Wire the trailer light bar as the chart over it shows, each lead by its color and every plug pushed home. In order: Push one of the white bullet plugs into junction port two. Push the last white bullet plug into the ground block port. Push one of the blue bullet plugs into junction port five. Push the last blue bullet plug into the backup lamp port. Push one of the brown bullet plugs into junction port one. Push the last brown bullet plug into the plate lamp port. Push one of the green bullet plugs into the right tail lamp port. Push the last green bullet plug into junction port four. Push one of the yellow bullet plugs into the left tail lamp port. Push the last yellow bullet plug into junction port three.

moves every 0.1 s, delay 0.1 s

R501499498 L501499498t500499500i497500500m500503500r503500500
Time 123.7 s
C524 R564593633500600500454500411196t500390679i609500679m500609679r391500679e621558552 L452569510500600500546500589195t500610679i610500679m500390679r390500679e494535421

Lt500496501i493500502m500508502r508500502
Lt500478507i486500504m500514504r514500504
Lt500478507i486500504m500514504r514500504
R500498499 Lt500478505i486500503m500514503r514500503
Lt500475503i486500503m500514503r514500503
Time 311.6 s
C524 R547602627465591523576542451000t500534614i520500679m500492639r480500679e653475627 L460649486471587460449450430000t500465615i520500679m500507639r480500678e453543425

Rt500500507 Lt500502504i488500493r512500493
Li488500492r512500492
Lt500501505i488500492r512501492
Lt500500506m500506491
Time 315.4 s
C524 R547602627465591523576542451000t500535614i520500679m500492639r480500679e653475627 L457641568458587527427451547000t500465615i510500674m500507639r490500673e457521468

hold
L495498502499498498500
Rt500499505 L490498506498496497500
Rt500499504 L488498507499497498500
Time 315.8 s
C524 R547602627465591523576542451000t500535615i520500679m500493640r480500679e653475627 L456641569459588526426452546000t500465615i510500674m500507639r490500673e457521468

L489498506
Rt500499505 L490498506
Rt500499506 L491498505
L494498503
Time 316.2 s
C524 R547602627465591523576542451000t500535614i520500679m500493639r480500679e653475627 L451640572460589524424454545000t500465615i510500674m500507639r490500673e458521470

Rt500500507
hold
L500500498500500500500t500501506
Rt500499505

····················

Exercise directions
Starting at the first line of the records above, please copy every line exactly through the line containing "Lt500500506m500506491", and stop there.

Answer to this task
Wire the trailer light bar as the chart over it shows, each lead by its color and every plug pushed home. In order: Push one of the white bullet plugs into junction port two. Push the last white bullet plug into the ground block port. Push one of the blue bullet plugs into junction port five. Push the last blue bullet plug into the backup lamp port. Push one of the brown bullet plugs into junction port one. Push the last brown bullet plug into the plate lamp port. Push one of the green bullet plugs into the right tail lamp port. Push the last green bullet plug into junction port four. Push one of the yellow bullet plugs into the left tail lamp port. Push the last yellow bullet plug into junction port three.

moves every 0.1 s, delay 0.1 s

R501499498 L501499498t500499500i497500500m500503500r503500500
Time 123.7 s
C524 R564593633500600500454500411196t500390679i609500679m500609679r391500679e621558552 L452569510500600500546500589195t500610679i610500679m500390679r390500679e494535421

Lt500496501i493500502m500508502r508500502
Lt500478507i486500504m500514504r514500504
Lt500478507i486500504m500514504r514500504
R500498499 Lt500478505i486500503m500514503r514500503
Lt500475503i486500503m500514503r514500503
Time 311.6 s
C524 R547602627465591523576542451000t500534614i520500679m500492639r480500679e653475627 L460649486471587460449450430000t500465615i520500679m500507639r480500678e453543425

Rt500500507 Lt500502504i488500493r512500493
Li488500492r512500492
Lt500501505i488500492r512501492
Lt500500506m500506491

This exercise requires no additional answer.